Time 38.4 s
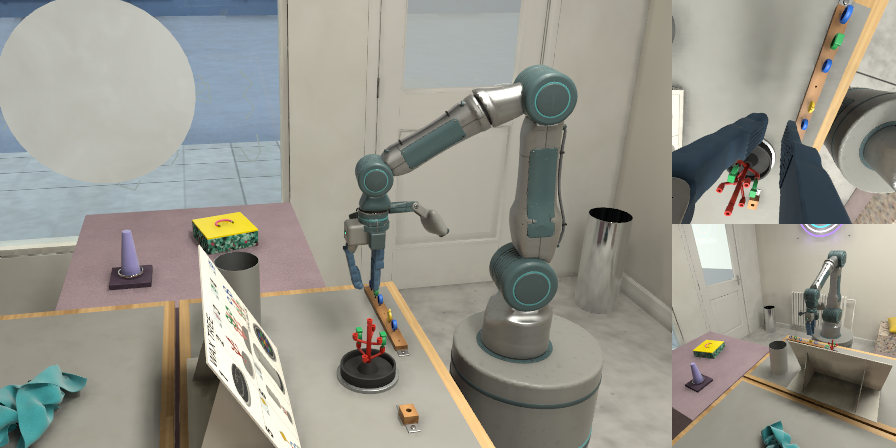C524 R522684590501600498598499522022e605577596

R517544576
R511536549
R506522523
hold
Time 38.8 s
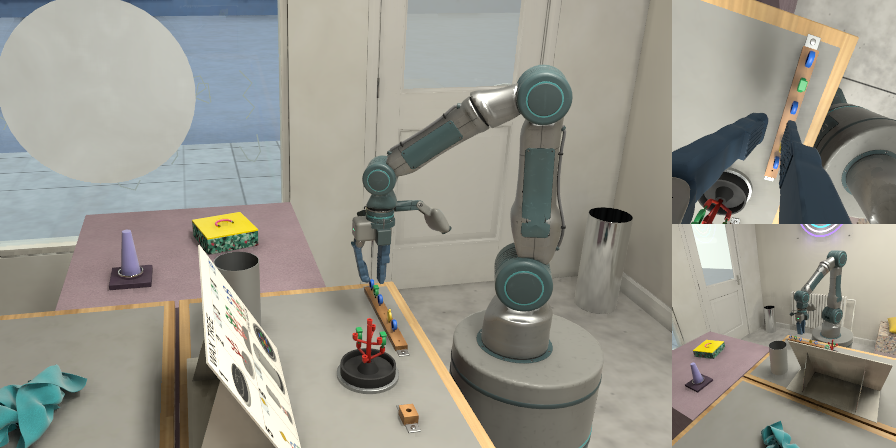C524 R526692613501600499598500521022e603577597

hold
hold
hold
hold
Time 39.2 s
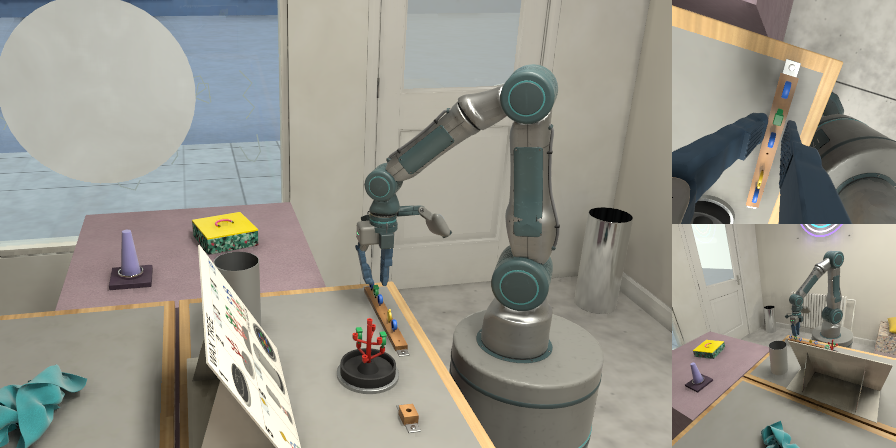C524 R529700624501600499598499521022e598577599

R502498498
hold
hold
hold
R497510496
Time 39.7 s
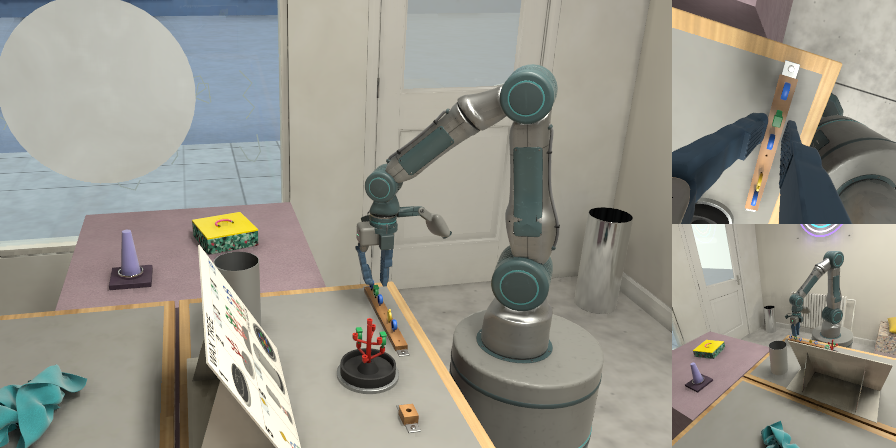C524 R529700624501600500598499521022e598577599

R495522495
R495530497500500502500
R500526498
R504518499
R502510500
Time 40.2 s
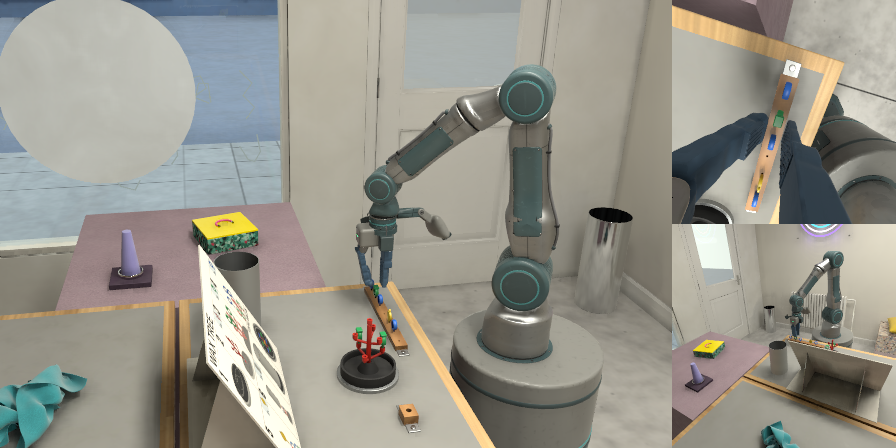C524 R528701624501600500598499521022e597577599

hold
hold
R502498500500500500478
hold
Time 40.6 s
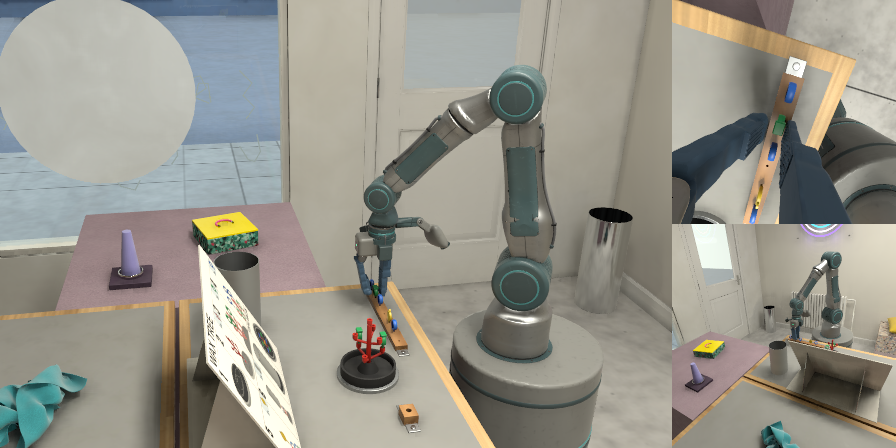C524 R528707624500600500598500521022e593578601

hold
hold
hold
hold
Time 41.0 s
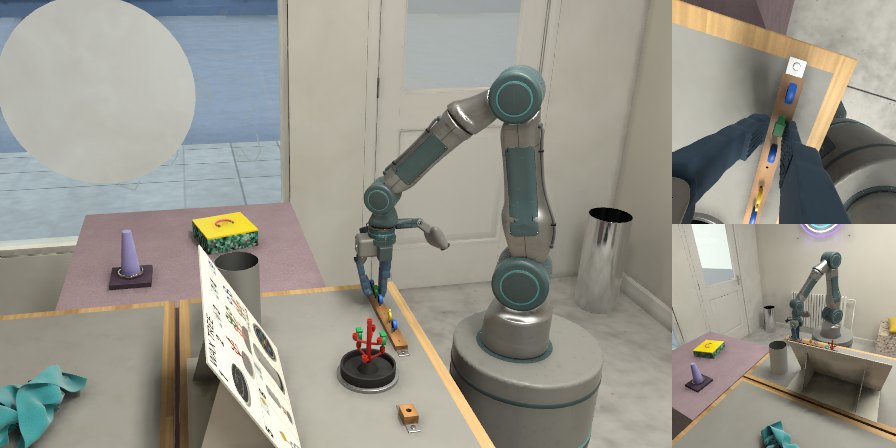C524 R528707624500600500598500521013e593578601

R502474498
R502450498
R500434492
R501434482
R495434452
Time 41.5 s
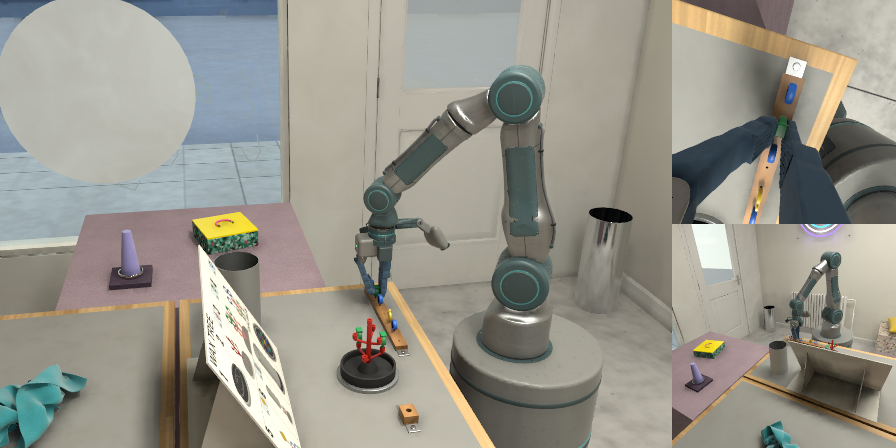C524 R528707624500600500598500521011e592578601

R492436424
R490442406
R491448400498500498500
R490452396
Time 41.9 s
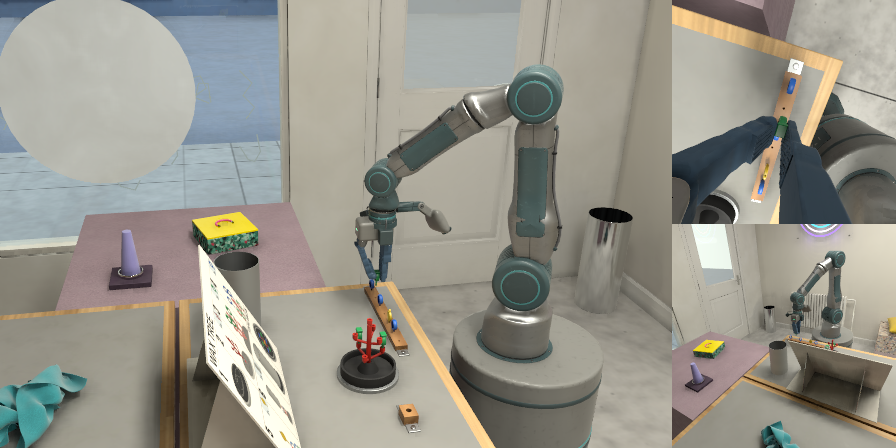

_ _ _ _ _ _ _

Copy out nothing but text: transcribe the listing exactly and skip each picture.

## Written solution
Time 38.4 s
C524 R522684590501600498598499522022e605577596

R517544576
R511536549
R506522523
hold
Time 38.8 s
C524 R526692613501600499598500521022e603577597

hold
hold
hold
hold
Time 39.2 s
C524 R529700624501600499598499521022e598577599

R502498498
hold
hold
hold
R497510496
Time 39.7 s
C524 R529700624501600500598499521022e598577599

R495522495
R495530497500500502500
R500526498
R504518499
R502510500
Time 40.2 s
C524 R528701624501600500598499521022e597577599

hold
hold
R502498500500500500478
hold
Time 40.6 s
C524 R528707624500600500598500521022e593578601

hold
hold
hold
hold
Time 41.0 s
C524 R528707624500600500598500521013e593578601

R502474498
R502450498
R500434492
R501434482
R495434452
Time 41.5 s
C524 R528707624500600500598500521011e592578601

R492436424
R490442406
R491448400498500498500
R490452396
Time 41.9 s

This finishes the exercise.